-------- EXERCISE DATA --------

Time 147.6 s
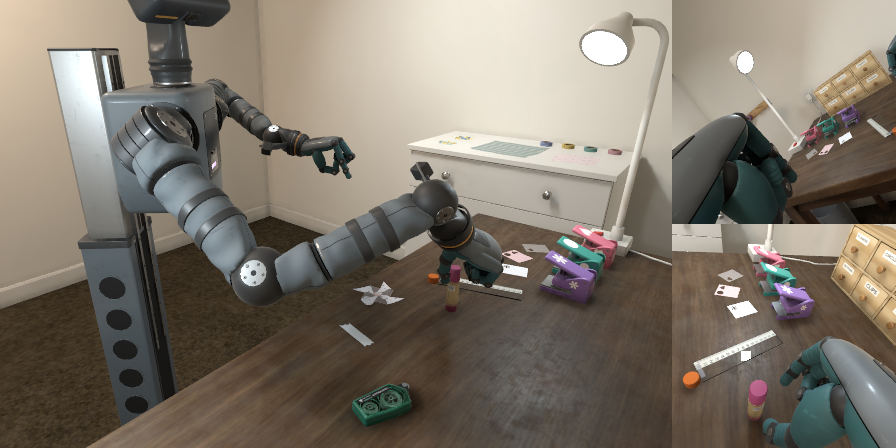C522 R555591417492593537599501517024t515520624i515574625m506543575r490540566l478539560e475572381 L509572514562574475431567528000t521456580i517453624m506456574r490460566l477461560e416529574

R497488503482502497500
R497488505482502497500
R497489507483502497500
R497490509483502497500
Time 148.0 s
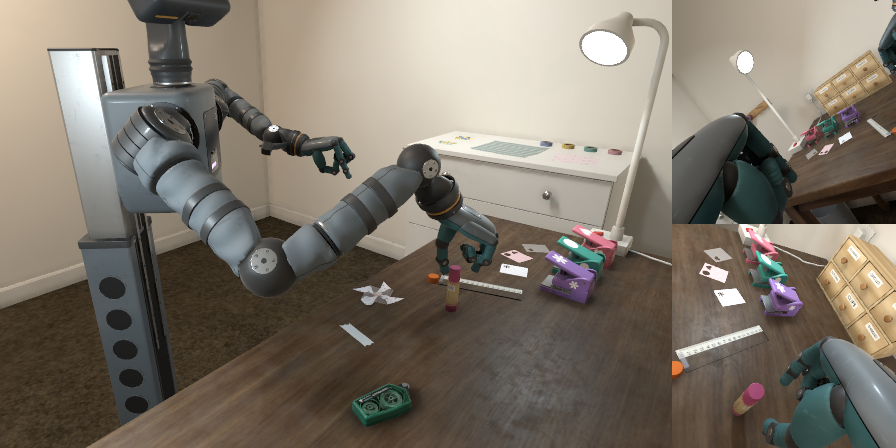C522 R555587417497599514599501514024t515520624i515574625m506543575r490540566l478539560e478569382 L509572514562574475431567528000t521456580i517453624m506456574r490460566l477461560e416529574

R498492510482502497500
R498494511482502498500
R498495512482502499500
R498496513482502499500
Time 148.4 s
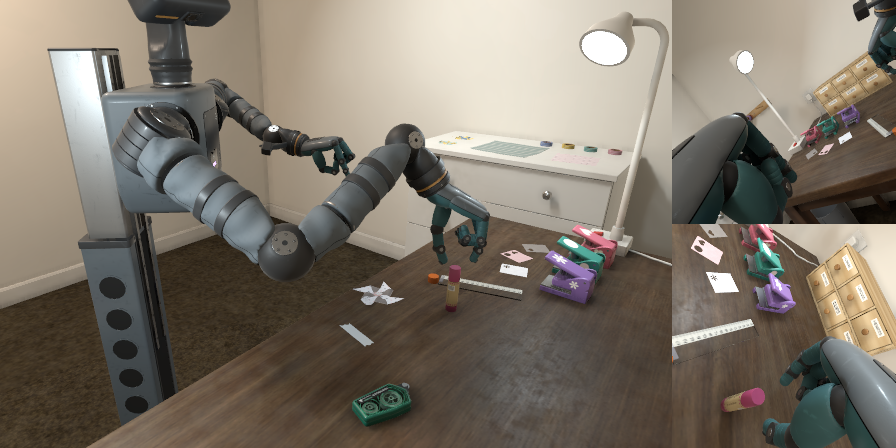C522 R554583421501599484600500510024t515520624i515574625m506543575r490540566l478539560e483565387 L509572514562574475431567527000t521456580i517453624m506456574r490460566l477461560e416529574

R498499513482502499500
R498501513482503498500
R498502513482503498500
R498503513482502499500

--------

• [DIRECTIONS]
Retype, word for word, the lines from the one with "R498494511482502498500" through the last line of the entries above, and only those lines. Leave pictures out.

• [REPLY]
R498494511482502498500
R498495512482502499500
R498496513482502499500
Time 148.4 s
C522 R554583421501599484600500510024t515520624i515574625m506543575r490540566l478539560e483565387 L509572514562574475431567527000t521456580i517453624m506456574r490460566l477461560e416529574

R498499513482502499500
R498501513482503498500
R498502513482503498500
R498503513482502499500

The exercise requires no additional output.